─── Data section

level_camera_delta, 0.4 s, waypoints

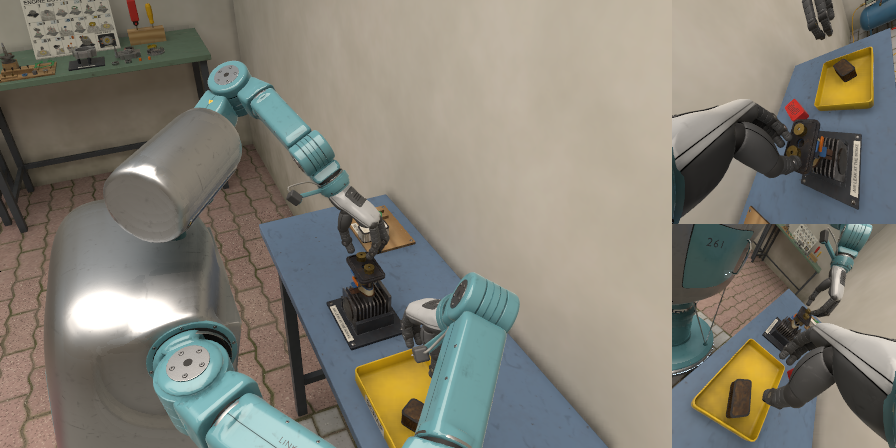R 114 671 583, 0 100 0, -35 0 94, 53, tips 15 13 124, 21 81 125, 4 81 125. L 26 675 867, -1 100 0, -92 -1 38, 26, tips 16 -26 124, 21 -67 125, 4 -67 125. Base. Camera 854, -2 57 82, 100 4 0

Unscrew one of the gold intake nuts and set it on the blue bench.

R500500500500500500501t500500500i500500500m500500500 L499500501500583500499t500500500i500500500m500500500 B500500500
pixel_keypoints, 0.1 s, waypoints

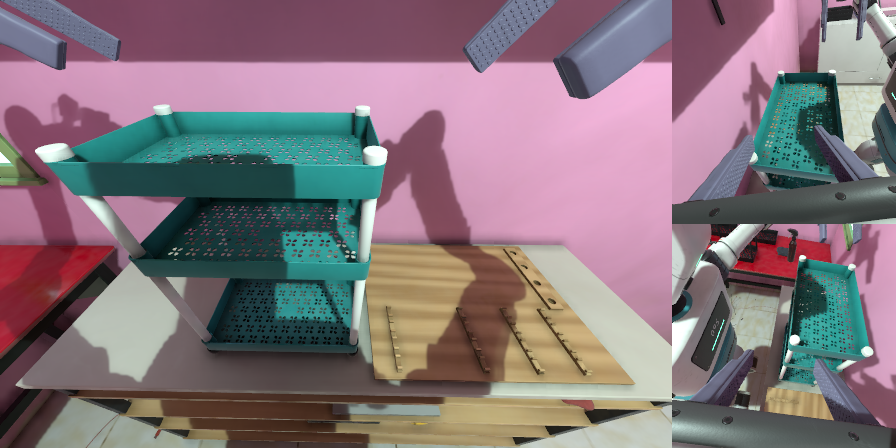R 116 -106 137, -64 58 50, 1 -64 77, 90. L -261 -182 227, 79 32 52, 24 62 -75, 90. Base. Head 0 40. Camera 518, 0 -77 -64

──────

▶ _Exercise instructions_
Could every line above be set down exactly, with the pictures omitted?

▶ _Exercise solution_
level_camera_delta, 0.4 s, waypoints

R 114 671 583, 0 100 0, -35 0 94, 53, tips 15 13 124, 21 81 125, 4 81 125. L 26 675 867, -1 100 0, -92 -1 38, 26, tips 16 -26 124, 21 -67 125, 4 -67 125. Base. Camera 854, -2 57 82, 100 4 0

Unscrew one of the gold intake nuts and set it on the blue bench.

R500500500500500500501t500500500i500500500m500500500 L499500501500583500499t500500500i500500500m500500500 B500500500
pixel_keypoints, 0.1 s, waypoints

R 116 -106 137, -64 58 50, 1 -64 77, 90. L -261 -182 227, 79 32 52, 24 62 -75, 90. Base. Head 0 40. Camera 518, 0 -77 -64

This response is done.